Angie (Kierston Wareing), la trentaine, travaille dans une société qui place des travailleurs, souvent originaires d’Europe de l’Est. Abusivement licenciée, elle décide de monter sa propre agence avec Rose, sa colocataire. Elles font preuve de beaucoup d’énergie, d’inventivité, elles gagnent rapidement beaucoup d’argent.


Rose est inquiète des conséquences judiciaires possibles de leurs affaires de plus en plus illégales mais Angie lui assure que tout sera bientôt régularisé, d’autant que les services de l’Etat font preuve d’une remarquable et bienveillante inefficacité. Elles emménagent bientôt dans des locaux superbes, alors qu’elles travaillaient auparavant chez elles ou dans la cour intérieure d’un pub tenu par un ami.


Mais Angie est de plus en plus avide, elle semble n’avoir plus aucune limite éthique.

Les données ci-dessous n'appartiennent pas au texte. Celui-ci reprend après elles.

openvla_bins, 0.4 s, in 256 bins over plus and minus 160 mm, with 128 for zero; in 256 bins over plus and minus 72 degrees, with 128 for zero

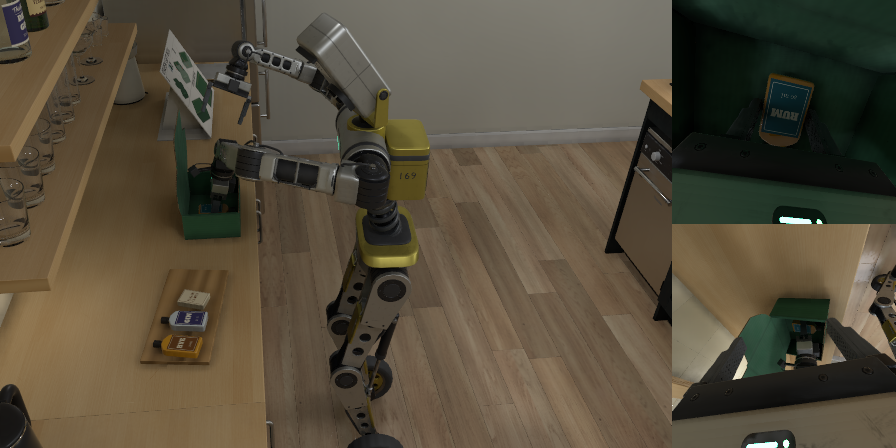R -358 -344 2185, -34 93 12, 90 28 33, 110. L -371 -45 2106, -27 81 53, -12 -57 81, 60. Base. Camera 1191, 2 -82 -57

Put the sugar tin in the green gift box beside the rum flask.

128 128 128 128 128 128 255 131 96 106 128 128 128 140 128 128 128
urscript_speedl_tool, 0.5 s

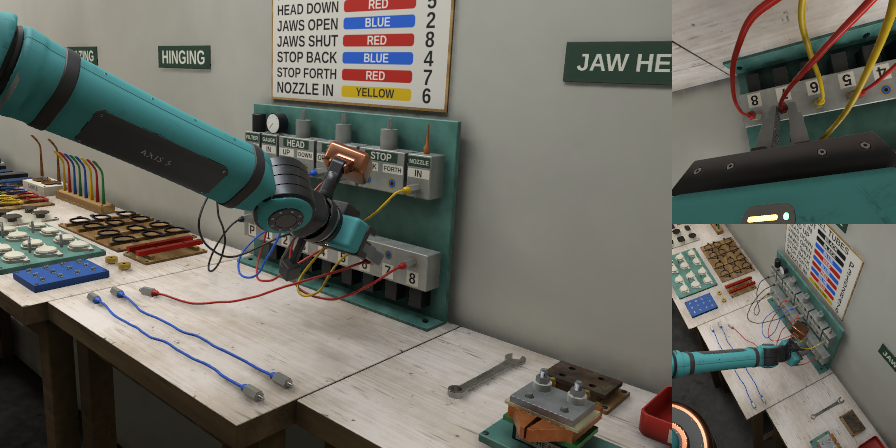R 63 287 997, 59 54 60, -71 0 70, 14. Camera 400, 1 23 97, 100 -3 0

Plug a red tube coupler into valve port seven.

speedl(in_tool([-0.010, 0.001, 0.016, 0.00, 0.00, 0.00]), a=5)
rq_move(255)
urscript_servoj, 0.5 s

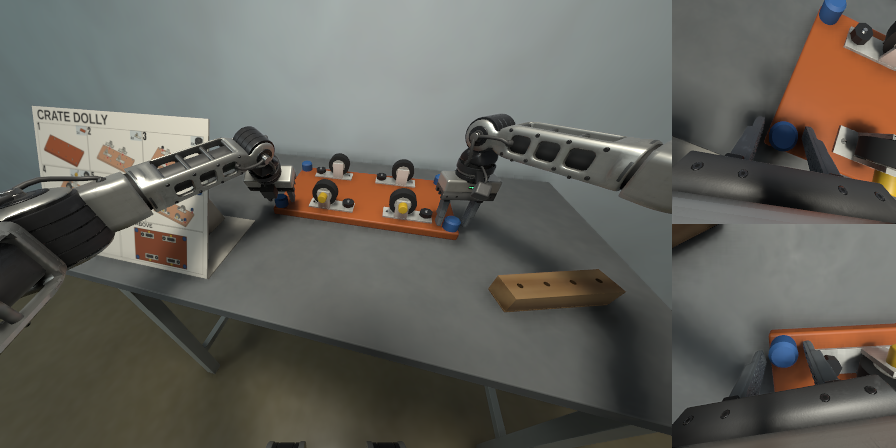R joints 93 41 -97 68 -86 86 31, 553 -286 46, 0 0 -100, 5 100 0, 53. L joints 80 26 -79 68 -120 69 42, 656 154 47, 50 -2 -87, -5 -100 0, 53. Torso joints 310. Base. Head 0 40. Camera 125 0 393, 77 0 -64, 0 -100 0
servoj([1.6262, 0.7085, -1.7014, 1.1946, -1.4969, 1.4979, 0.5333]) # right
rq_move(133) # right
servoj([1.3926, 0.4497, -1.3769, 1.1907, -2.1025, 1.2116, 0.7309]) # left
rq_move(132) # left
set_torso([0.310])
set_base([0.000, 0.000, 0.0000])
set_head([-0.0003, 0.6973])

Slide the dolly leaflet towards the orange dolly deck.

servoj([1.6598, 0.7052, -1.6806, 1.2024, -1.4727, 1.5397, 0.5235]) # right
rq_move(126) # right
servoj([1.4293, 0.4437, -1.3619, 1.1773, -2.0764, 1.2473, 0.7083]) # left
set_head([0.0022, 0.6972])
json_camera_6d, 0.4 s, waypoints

Rose finit par être dégoûtée et laisse tomber. De plus, Angie s’est fait escroquer par une entreprise qui ne la paie pas, très probablement sous la pression de concurrents mafieux : ils veulent éliminer du marché cette rivale diablement efficace.

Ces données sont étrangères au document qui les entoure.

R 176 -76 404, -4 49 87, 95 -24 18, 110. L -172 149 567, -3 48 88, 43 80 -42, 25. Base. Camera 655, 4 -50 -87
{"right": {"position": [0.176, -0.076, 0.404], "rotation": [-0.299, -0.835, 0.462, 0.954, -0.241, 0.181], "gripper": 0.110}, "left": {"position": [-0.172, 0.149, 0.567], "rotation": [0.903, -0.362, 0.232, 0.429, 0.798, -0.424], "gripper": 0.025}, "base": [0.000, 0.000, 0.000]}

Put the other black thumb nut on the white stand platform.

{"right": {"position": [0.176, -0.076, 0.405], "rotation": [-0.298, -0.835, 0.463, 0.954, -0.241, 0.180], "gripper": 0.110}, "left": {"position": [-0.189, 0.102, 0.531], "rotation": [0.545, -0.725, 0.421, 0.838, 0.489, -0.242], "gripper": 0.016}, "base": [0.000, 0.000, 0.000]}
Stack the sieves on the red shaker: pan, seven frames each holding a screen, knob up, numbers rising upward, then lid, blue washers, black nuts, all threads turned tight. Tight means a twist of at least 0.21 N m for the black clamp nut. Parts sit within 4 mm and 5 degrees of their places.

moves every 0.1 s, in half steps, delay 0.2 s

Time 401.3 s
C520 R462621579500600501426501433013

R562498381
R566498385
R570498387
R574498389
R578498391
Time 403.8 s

Du coup, ses propres employés intérimaires deviennent extrêmement menaçants parce qu’ils n’ont pas été rémunérés. Elle est violemment agressée à deux reprises ; son fils, Jamie, dont elle n'a pas le temps de s'occuper, est brièvement enlevé. Au lieu de renoncer prudemment, elle passe à la vitesse supérieure en internationalisant ses activités : elle part pour son propre compte recruter de la main d’œuvre directement en Ukraine.


Le film est une dénonciation explicite, réaliste, radicale, du libéralisme sauvage qui généralise la précarisation des salariés et ceci à l’échelle mondiale : Angie emploie des polonais, des afghans, des chiliens et elle leur trouve d’autant plus facilement du travail qu’ils sont sans papiers, incapables de se défendre ou d’être défendus.

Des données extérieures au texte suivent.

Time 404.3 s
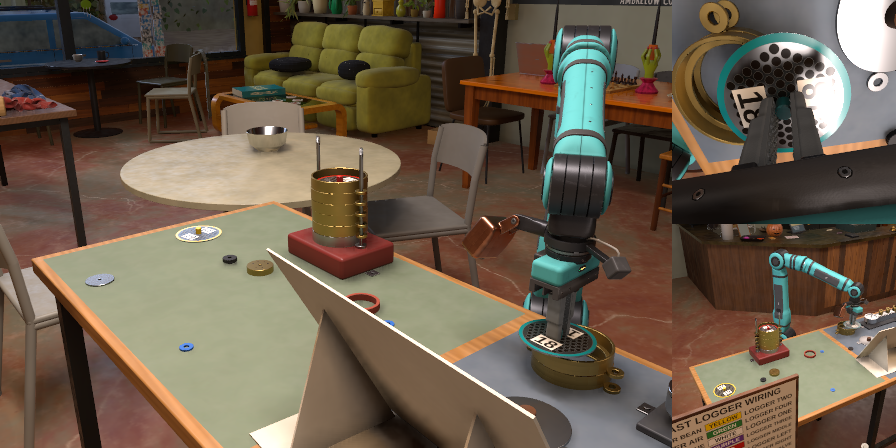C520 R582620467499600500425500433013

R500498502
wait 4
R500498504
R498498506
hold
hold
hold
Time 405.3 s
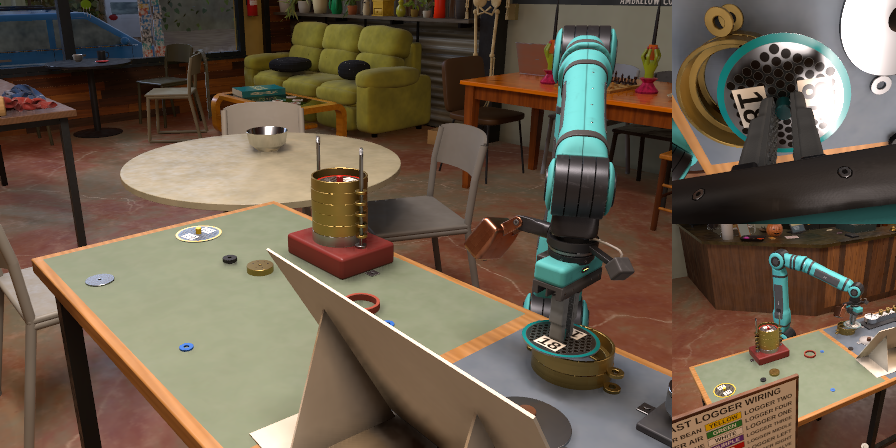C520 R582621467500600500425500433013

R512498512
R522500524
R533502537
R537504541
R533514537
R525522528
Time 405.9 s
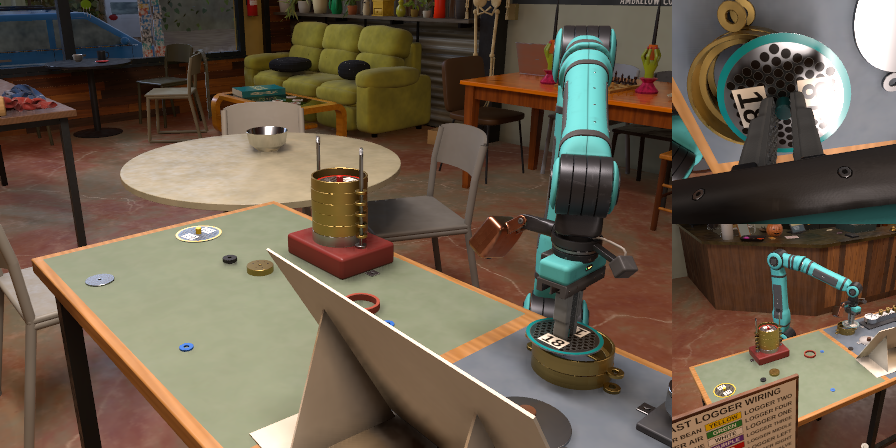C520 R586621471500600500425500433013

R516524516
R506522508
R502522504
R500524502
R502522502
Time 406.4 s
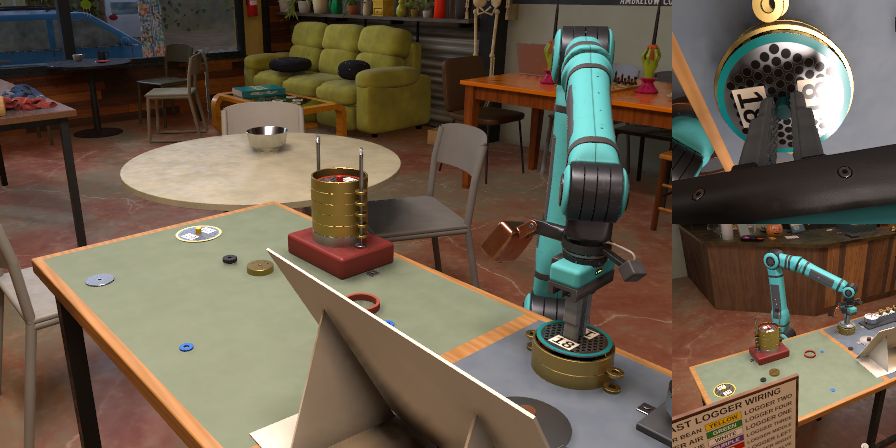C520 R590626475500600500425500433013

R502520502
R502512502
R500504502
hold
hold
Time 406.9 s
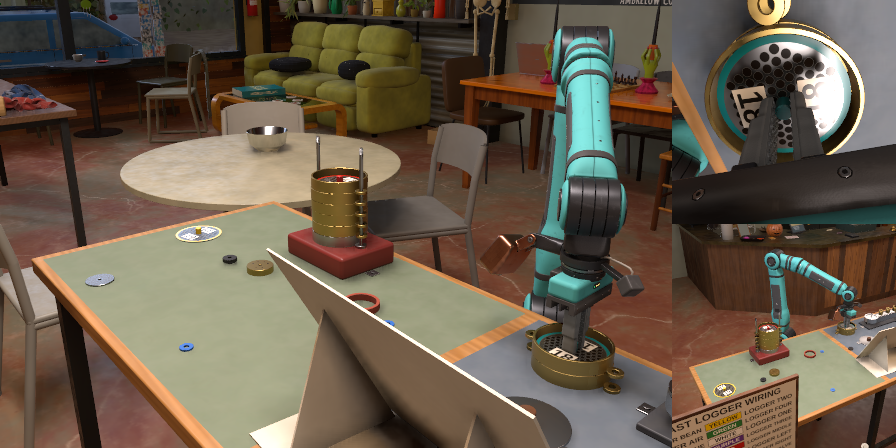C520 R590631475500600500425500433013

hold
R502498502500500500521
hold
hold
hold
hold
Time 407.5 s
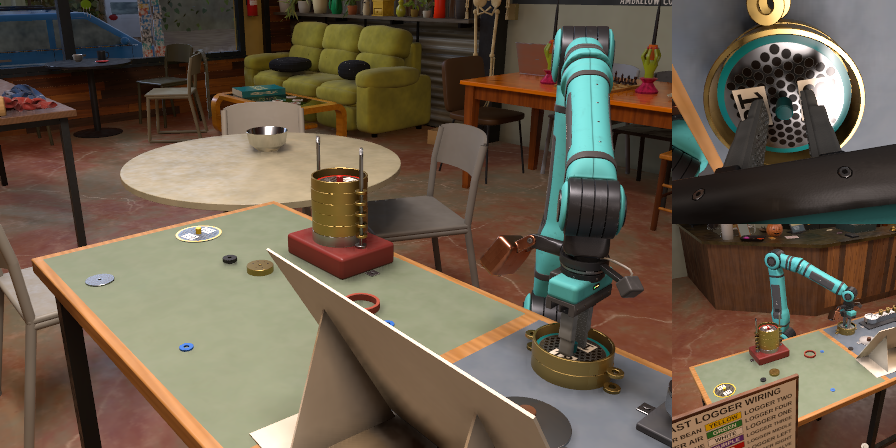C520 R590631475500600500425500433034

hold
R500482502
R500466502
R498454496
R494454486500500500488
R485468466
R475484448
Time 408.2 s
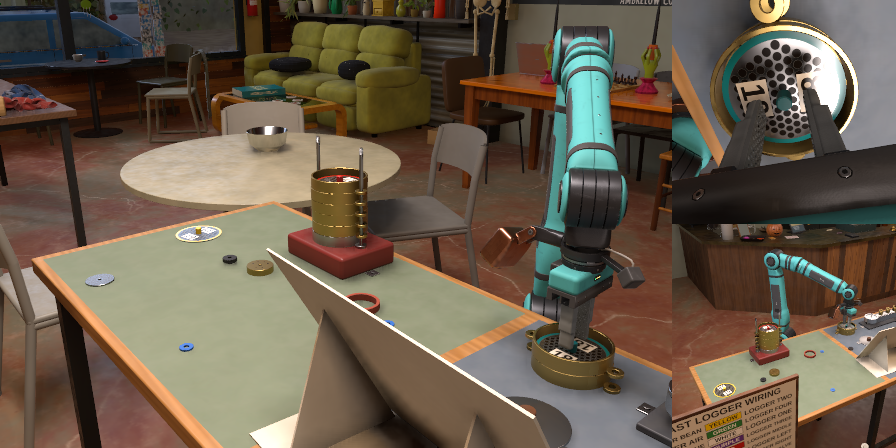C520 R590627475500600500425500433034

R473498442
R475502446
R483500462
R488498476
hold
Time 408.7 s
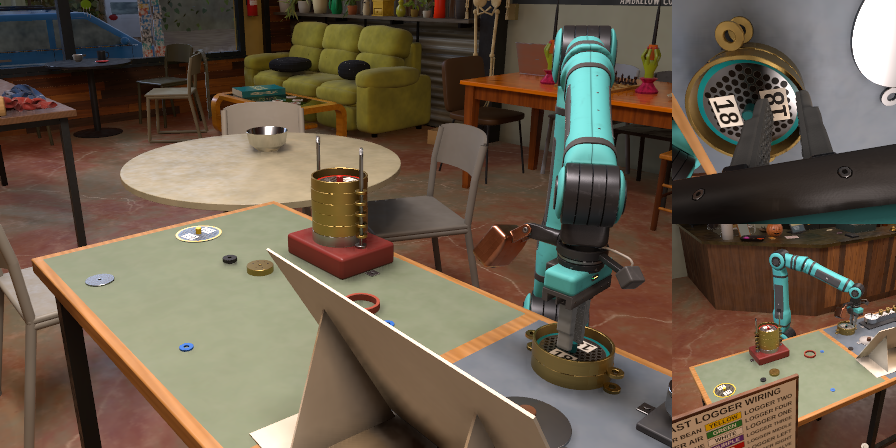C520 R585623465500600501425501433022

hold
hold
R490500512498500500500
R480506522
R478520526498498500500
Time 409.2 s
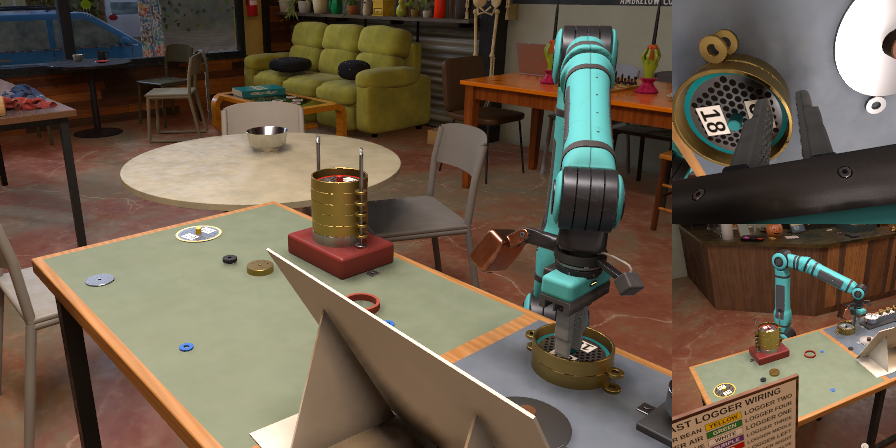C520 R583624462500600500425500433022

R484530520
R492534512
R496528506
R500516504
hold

Ce travail n’a évidemment rien à voir avec leurs qualifications et c’est ainsi que des médecins ou des ingénieurs se retrouvent à faire la plonge. La complicité objective des autorités politiques est ainsi également pointée, qui laissent proliférer ces trafics pour le plus grand bénéfice d’employeurs peu scrupuleux.


Mais ce qui distingue ce film d’une simple charge militante, sa grande habileté donc, et son originalité aussi, c’est que les protagonistes sont des femmes. Déjà, c’est rare : on l’a déjà noté ailleurs et on y reviendra (1). La plupart des histoires sont racontées au masculin comme j’ai pu le constater quand j’enseignais l’écriture de scénario (2). Ce film de Loach est l’occasion de montrer, a contrario, à quel point cette masculinisation des récits réduit le champ des fictions possibles.


La déclinaison de cette intrigue au féminin change complètement sa nature et son angle, y compris du point de vue de sa réception par le spectateur (3). Une scène suffit à illustrer cette évidence : quand Angie et Rose s’ennuient en boite parce qu’elles veulent emballer et qu’aucun homme n’est à leur goût, elles décident de convoquer, au milieu de la nuit et chez elles, deux de leurs employés occasionnels qu’elles ont soigneusement sélectionnés, toutes saoules qu’elles sont.


Quand les deux élus arrivent, apparemment heureux de cette opportunité (ce sont de belles femmes, elles ont évoqué leur excitation dans le SMS qu’elles ont envoyé, et ils sont, du fait de leur situation, peu exposés au libertinage), Rose se plaint que l’homme qui lui est dévolu n’est pas celui qu’elle voulait. Angie lui répond : « tu t’en contenteras ! ».


La scène relève de la comédie, elle est légère, on s’en amuserait presque. Imaginons un instant que les rôles soient inversés et que des hommes fassent ainsi venir leurs employées : tout serait immédiatement glauque, à la limite du supportable. Spontanément nous viendrait à l’esprit l’idée de prostitution et/ou de viol. Pourquoi ? Parce que notre perception serait référencée à des situations plus ou moins connues de nous, presque (odieusement) banales, du moins au cinéma. Tandis que là, c’est du jamais vu, ou quasiment, les femmes étant rarement en situation de domination sexuelle.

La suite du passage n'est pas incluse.